“Lord, I’m On “E”…Can I Get a Refill…Fulfilled?” Blog Series Part 19
*This entry is a part of a continuous series, reading the previous entries will help you follow without missing a beat*
In 2004, I was diagnosed with Sarcoidosis: Sarcoidosis is a disease in which inflammation occurs in the lymph nodes, lungs, liver, eyes, skin, or other tissues. Not cancer…while still trying to get the AS under control. The Sarcoidosis had in fact attacked my liver, lungs, spleen and skin by this time. The next phase was getting the right medications to bring everything into balance. I was placed back on steroids indefinitely and a few other meds to keep the pain from AS under control and stop the spread of Sarcoidosis. My heart went out to my daughter because I had few hospital stays and it was during one of them that her father had a freak accident at a pool party and was rushed to Johns Hopkins Hospital in Baltimore. She was back and forth between NIH in Bethesda and Johns Hopkins in Baltimore. She was under a lot of stress and all I wanted to do was to relieve her but this was her lot and I had to trust that God was holding and growing my baby at the same time. I spent 5yrs total on disability with a few breaks where I tried to work but I couldn’t hold down a job due to my health flare ups. During one of my painful flares, my healthcare team and I decided to try enbrel injections to help with the pain. I would inject myself daily and this was working out pretty good.
One day I started coughing uncontrollably and having night sweats. I lost 10lbs in 5 days, so I called my doctor. She advised me to come in immediately. Once there, they ran some tests and said they needed to schedule me for a lung biopsy. The Sarcoid was in flare but something else was going on. This time I didn’t tell my family. I was calm and decided to tell one friend about the biopsy because I had to have a ride home. I didn’t want to ring the alarm and scare everyone although they knew I had been coughing ferociously.
That brisk April morning in 2006, I was at peace as I went in for my biopsy. This time they had to cut my throat and it would leave a scar. I had prayed and God’s will would be done. When the doctor came into my room later that evening, the look on his face told me to brace myself. He spoke with a soft, gentle voice as he showed me the pictures and then pointed out the carcinoid tumor…I had lung cancer. They caught it early, so early that they had to wait a few months to do the surgery to ensure that they get it all. One lone tear fell down my cheeks as I assured him I would be okay. I have a great support system and I have Faith that this too shall pass.
I told my family in the peace that surrounded me, some days I didn’t even understand the peace but God had already assured me that I would make it through. I could see my children trying to be strong while it was rough on my mom. My family and friends grew closer as we prepared for the surgery. Behind the scenes, I still made sure everything was in order just in case God decided He wanted to bring me home after all.

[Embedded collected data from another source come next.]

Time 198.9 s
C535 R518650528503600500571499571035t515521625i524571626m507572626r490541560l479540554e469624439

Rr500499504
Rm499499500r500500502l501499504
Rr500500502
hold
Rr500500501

I had prayer warriors everywhere, My mom was leading the pack on the home front with my aunts and great aunts while my church was lifting me up as well. In the months following the diagnosis I went from a sized 14/16 to a size 4. I was back to my high school size and as much as I wanted to lose weight…this wasn’t healthy. It didn’t look good to me at all! I had cut my hair all off just to save myself the headache of it falling out. So I was bald and small, those hips and that onion that seemed to make grown men cry were now gone. Who would’ve thought it? I had never had a flat, pancake behind but there I was with one! I know, I know, you are probably thinking this girl has cancer and she talking about her hips and behind. Well, when going through these kinds of traumatic experiences you never know what you will find to distract you…mine just seemed to be my vanity.